Уинстон был счастлив этим незримым сопоставлением с лордом Рэндольфом, чей мраморный бюст, украшая фойе, находился буквально в нескольких шагах. Свою первую речь Черчилль весьма мудро решил произносить в очень спокойной манере, избегая выделения повышением тона каких-то отдельных моментов из соображений красноречия. Друзья и родные советовали ему, что лучше всего выбрать что-то одно, в чем он лучше всего разбирался, и в сдержанной, скромной манере спокойным тоном изложить данный факт. Поскольку Бурская война все еще продолжалась, он решился обратиться именно к этой теме, к тому, что необходимо как можно скорее прийти к общему соглашению и заключить мир.
В первую очередь следовало в зародыше погасить возможное сопротивление, а потом браться за самых твердолобых политиков, разбивая их доводы. Это была бы разумная стратегия, но он нашел другой способ — более естественный и убедительный — описать все происходящее в понятных и доступных пониманию каждого — самого обычного — человека в стране. «Буры были вынуждены, — сказал он уже ближе к концу речи, — из-за оскудевающих ресурсов двинуться навстречу все возрастающим трудностям, которые не просто накатываются волнами, но поднимаются как морской прилив». Он четко и ясно обозначил, что у него нет ни малейшего желания оскорбить или унизить противника или стереть их с лица земли. Но надо сделать все для того, чтобы их сопротивление причиняло им массу трудностей и становилось для них пагубным, в то время как сдача и прекращение сопротивления должно проходить как можно проще и быть окружено почетом».
Необходимо принять и осознать, что другая сторона имеет свое чувство долга, которое необходимо понимать и уважать. «Если бы я был буром, — сказал он, — не сомневаюсь, что тоже бы сражался на поле боя». Это заявление вызвало возгласы протеста среди тори, но сбалансированный подход, выбранный им, завоевал поддержку тех, кто выступал против войны — на противоположных скамьях. В заключительной части выступления, отойдя в сторону от политической темы, он решил выразить благодарность памяти отца в самых теплых и искренних выражениях сыновнего благоговения (его слова потом широко цитировали). Он не стал называть лорда Рэндольфа по имени, но от этого его обращение становилось еще более действенным, — он тем самым обращался к тому, что все уже заведомо знали. «Я не могу сесть, — сказал он, обведя взглядом забитое людьми помещение, — после того, как закончил свою речь, продолжавшуюся 45 минут, — не сказав, насколько я благодарен членам палаты за доброжелательность и терпение, с которыми они выслушали меня, и я догадываюсь, что это не только из-за меня лично, но благодаря тому блистательному прошлому, о котором многие уважаемые члены и по сей день хранят память».

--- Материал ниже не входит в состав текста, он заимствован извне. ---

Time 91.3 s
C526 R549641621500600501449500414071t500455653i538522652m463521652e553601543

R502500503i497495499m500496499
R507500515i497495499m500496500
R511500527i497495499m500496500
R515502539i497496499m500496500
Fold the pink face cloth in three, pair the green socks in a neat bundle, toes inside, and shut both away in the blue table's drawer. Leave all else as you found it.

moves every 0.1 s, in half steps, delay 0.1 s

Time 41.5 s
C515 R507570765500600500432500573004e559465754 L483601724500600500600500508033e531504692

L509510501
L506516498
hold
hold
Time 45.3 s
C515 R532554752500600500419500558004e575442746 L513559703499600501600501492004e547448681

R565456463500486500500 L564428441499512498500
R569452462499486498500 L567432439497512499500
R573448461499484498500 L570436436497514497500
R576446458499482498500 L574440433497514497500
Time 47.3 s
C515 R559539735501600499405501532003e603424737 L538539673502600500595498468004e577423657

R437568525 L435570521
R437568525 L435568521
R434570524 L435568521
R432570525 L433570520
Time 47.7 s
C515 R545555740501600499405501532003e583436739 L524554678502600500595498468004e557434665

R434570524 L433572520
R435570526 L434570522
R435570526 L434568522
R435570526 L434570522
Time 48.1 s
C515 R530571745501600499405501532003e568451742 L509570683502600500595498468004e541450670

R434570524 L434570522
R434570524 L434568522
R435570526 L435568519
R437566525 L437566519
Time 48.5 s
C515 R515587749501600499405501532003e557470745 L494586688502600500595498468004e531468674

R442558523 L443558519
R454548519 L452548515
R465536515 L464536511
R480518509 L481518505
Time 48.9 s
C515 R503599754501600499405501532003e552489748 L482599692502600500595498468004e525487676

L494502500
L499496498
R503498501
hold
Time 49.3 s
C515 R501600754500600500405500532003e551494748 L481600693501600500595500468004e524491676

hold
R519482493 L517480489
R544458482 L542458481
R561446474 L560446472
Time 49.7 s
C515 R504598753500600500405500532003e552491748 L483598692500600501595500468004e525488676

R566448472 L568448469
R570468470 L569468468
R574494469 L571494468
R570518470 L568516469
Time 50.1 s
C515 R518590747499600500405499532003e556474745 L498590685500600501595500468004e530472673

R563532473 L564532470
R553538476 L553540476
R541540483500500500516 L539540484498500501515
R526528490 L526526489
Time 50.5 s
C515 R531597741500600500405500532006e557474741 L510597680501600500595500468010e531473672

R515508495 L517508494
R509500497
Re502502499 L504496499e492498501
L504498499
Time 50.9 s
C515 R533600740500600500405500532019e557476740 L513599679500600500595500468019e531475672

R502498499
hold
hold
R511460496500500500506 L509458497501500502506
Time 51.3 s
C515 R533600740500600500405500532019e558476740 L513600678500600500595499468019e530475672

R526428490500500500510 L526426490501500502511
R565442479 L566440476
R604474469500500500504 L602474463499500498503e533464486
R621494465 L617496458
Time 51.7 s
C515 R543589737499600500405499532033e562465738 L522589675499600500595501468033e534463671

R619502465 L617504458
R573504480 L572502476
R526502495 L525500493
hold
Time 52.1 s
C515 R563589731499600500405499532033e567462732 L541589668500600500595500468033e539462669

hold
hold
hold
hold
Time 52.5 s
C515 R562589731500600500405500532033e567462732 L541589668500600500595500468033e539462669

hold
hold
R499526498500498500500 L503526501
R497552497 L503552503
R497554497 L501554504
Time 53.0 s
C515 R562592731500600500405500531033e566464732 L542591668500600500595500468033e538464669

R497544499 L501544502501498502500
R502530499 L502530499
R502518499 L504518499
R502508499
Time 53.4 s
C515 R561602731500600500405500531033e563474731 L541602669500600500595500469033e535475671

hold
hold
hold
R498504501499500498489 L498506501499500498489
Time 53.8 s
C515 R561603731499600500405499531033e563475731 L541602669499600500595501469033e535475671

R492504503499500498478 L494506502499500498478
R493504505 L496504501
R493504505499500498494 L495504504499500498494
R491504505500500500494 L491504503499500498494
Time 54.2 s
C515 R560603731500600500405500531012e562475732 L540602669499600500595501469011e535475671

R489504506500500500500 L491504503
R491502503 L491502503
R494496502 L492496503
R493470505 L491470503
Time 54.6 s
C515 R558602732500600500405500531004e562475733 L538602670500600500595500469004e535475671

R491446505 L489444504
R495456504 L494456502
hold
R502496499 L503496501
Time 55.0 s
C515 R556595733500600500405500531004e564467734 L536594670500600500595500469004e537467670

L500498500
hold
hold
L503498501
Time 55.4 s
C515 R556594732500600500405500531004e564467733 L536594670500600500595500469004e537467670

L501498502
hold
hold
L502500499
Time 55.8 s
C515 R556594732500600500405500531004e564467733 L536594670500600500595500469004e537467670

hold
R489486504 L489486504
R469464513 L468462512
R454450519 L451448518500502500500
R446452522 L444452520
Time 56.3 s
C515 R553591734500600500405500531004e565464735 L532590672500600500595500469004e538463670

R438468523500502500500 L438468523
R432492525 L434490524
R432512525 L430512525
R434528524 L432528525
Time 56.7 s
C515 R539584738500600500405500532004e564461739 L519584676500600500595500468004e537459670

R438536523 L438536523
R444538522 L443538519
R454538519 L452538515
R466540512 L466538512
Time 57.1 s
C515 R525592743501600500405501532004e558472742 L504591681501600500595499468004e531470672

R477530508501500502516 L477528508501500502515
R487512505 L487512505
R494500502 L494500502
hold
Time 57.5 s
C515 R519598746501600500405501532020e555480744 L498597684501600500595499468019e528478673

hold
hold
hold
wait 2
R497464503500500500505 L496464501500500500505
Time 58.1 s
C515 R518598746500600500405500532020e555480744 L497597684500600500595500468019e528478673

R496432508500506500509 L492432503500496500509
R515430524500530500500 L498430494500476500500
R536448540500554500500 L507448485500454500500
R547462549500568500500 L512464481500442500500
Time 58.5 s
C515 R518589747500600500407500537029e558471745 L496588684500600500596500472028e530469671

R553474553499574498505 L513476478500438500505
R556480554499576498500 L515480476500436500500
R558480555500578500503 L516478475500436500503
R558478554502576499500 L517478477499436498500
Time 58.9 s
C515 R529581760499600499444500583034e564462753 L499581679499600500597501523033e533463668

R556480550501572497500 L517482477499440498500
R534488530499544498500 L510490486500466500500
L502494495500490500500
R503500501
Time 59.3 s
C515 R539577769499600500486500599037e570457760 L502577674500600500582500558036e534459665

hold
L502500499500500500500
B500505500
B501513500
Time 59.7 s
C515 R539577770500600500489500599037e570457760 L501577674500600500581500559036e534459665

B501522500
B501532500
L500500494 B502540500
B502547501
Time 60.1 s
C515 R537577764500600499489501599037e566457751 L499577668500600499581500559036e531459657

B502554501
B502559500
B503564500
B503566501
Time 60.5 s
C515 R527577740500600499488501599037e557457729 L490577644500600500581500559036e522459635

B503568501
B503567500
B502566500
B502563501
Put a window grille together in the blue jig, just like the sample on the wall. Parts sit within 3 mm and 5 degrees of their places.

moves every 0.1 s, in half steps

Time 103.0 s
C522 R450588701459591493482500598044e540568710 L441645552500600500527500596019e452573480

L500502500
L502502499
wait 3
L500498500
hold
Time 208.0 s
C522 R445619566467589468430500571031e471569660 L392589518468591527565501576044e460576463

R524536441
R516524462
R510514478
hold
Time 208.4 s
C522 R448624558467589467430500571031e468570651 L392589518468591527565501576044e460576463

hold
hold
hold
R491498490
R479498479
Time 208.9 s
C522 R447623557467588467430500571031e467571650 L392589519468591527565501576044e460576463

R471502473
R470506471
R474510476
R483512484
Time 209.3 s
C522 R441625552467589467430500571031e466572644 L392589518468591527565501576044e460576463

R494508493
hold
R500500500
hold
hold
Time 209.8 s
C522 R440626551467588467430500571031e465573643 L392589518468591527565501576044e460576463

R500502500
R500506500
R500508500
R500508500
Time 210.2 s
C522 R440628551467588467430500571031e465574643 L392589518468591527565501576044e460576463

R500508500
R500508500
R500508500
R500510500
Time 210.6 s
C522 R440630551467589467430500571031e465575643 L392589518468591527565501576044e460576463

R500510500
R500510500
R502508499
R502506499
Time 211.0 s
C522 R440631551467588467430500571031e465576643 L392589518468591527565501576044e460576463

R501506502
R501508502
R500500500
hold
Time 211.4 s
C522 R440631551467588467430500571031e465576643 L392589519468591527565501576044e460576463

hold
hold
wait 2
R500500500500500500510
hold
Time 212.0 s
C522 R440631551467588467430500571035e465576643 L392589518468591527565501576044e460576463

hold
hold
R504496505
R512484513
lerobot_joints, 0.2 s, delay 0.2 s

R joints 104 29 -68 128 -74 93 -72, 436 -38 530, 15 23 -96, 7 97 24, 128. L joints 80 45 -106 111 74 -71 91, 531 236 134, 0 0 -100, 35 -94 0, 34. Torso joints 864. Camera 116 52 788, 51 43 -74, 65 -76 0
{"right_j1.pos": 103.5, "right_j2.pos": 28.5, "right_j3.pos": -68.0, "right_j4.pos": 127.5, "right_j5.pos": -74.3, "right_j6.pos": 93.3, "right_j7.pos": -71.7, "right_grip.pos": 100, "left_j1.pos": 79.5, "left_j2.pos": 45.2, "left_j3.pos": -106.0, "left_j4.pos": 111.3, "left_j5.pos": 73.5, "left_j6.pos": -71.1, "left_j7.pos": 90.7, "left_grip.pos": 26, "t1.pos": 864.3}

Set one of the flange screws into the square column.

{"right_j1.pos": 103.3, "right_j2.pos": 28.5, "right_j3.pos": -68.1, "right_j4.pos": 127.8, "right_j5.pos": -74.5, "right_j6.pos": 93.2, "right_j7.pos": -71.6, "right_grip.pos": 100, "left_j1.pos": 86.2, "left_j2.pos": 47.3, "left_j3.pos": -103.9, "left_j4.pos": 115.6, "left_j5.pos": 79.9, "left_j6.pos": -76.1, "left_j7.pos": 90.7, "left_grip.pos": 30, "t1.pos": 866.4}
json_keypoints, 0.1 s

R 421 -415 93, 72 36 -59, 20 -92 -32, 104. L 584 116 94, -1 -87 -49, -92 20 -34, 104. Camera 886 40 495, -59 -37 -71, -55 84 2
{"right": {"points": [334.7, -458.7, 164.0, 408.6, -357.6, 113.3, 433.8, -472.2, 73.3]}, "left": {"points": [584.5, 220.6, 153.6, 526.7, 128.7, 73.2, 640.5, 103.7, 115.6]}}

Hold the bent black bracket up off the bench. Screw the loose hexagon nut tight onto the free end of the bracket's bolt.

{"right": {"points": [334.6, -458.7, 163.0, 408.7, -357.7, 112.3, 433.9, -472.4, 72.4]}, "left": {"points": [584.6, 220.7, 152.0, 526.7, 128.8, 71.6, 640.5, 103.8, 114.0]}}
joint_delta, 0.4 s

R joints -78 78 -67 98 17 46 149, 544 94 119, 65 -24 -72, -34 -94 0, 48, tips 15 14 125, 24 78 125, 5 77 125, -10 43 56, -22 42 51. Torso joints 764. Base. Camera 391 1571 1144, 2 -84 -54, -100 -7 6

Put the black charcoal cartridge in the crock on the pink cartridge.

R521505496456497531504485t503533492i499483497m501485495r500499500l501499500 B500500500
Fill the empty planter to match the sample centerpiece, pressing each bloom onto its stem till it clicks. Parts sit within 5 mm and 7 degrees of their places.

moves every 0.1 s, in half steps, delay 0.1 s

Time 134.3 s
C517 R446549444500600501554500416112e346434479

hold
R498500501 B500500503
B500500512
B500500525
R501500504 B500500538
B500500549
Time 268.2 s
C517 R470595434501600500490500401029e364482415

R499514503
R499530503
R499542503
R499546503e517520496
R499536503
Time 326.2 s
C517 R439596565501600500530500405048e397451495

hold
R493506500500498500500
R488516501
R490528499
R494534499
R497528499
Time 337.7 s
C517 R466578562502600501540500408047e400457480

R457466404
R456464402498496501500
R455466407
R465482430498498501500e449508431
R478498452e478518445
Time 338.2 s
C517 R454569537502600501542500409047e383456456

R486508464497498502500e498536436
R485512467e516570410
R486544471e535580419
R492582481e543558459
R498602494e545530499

В общем и целом это был многообещающий дебют и многие сочли выступление успешным. «Дейли Телеграф» отметила, что Черчилль «оправдал высокие ожидания», а «Дейли Экспресс» сочла, что он «сумел удержать внимание битком забитой людьми палаты»… К концу выступления он по-прежнему держался очень хорошо, но потом ему пришлось скрестить руки на груди, чтобы скрыть нервозность. Некоторые обозреватели сосредоточились в основном на описании того, как молодо он выглядит, что его вообще можно принять за «парня лет восемнадцати». Другие были разочарованы: в прессе они читали о его невероятных приключениях, а во время выступления не увидели ничего героического, проступили только какие-то отдельные штрихи той авантюрной фигуры. «В палате общин были десятки людей, которые более соответствовали идеальному образу смельчака и путешественника, — объяснял один из репортеров, — Возможно, виной тому портной, который не сумел подчеркнуть достоинства молодого человека, но когда он сегодня поднялся, нашему взору предстал не подтянутый, крепко сложенный солдат — именно таким, каким мы представляли его себе, — а вялый старшеклассник». Не способствовало улучшению впечатления и то, что молодой человек испытывал сложности в произношении пяти букв!!! Он боролся с этим дефектом годами, следуя советам специалистов и без конца повторяя скороговорки, типа: «Во дворе трава, на траве дрова…!» (в английском оригинале — The Spanish ships I cannot see, for they are not in sight, «испанские корабли я видеть не могу, потому что их нет на виду»).